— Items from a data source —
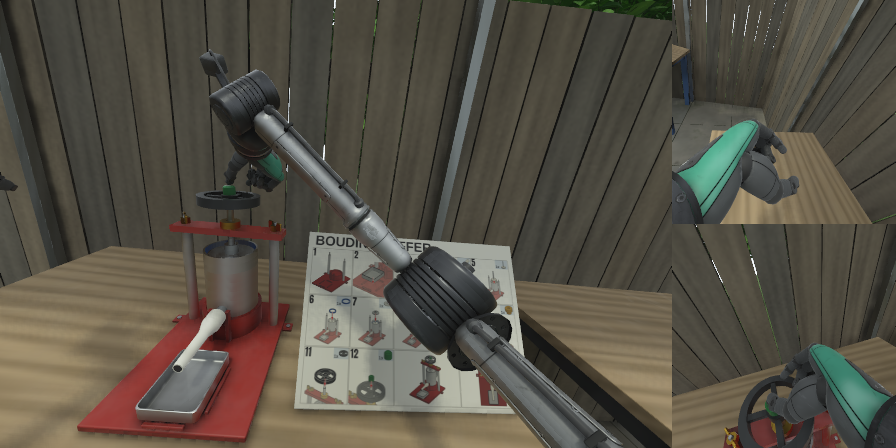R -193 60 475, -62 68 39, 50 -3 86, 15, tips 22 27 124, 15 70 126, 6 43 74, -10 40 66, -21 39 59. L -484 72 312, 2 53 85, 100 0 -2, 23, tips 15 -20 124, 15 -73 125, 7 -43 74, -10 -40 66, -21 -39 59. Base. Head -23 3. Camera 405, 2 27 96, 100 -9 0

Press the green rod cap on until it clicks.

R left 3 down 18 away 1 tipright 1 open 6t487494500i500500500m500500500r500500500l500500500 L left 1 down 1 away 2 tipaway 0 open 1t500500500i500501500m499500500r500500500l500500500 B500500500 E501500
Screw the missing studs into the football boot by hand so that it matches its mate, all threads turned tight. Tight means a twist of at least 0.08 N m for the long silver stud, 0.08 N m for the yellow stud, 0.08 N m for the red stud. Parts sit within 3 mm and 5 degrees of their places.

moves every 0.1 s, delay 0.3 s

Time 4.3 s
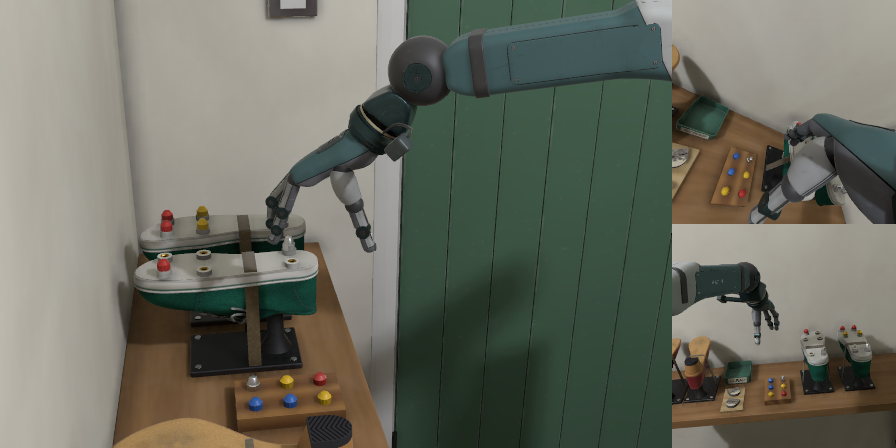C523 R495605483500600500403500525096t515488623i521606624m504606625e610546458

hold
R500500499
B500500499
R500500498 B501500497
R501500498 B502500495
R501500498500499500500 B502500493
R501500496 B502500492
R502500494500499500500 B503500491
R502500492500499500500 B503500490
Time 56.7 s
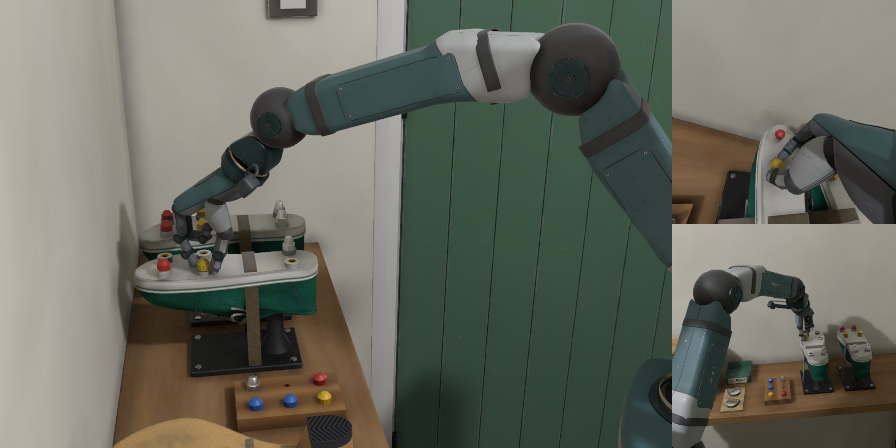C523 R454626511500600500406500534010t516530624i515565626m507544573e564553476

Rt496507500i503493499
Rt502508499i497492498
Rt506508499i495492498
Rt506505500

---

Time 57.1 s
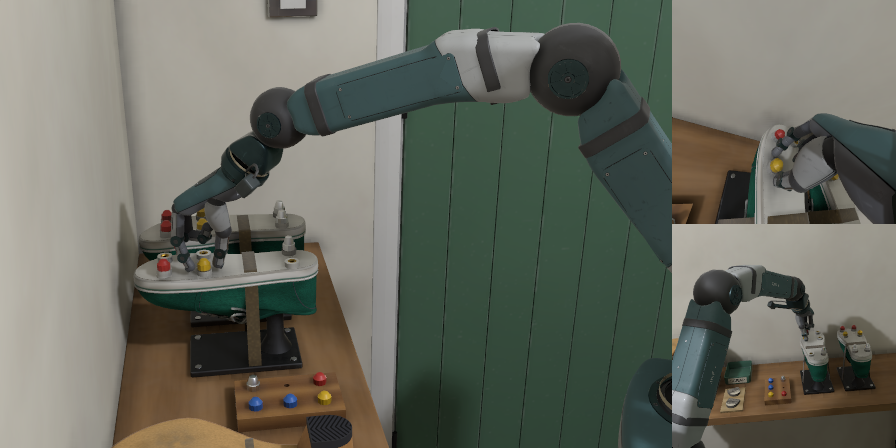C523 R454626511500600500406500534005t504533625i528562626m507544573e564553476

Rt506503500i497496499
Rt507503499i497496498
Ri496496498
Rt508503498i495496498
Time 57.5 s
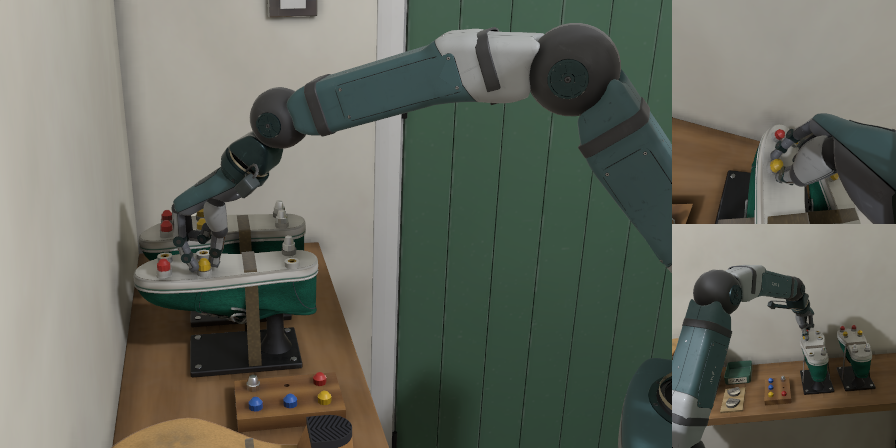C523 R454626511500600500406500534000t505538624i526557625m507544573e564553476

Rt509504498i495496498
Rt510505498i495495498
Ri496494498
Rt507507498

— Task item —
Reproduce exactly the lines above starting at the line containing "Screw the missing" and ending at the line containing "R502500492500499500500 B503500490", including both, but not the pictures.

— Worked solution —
Screw the missing studs into the football boot by hand so that it matches its mate, all threads turned tight. Tight means a twist of at least 0.08 N m for the long silver stud, 0.08 N m for the yellow stud, 0.08 N m for the red stud. Parts sit within 3 mm and 5 degrees of their places.

moves every 0.1 s, delay 0.3 s

Time 4.3 s
C523 R495605483500600500403500525096t515488623i521606624m504606625e610546458

hold
R500500499
B500500499
R500500498 B501500497
R501500498 B502500495
R501500498500499500500 B502500493
R501500496 B502500492
R502500494500499500500 B503500491
R502500492500499500500 B503500490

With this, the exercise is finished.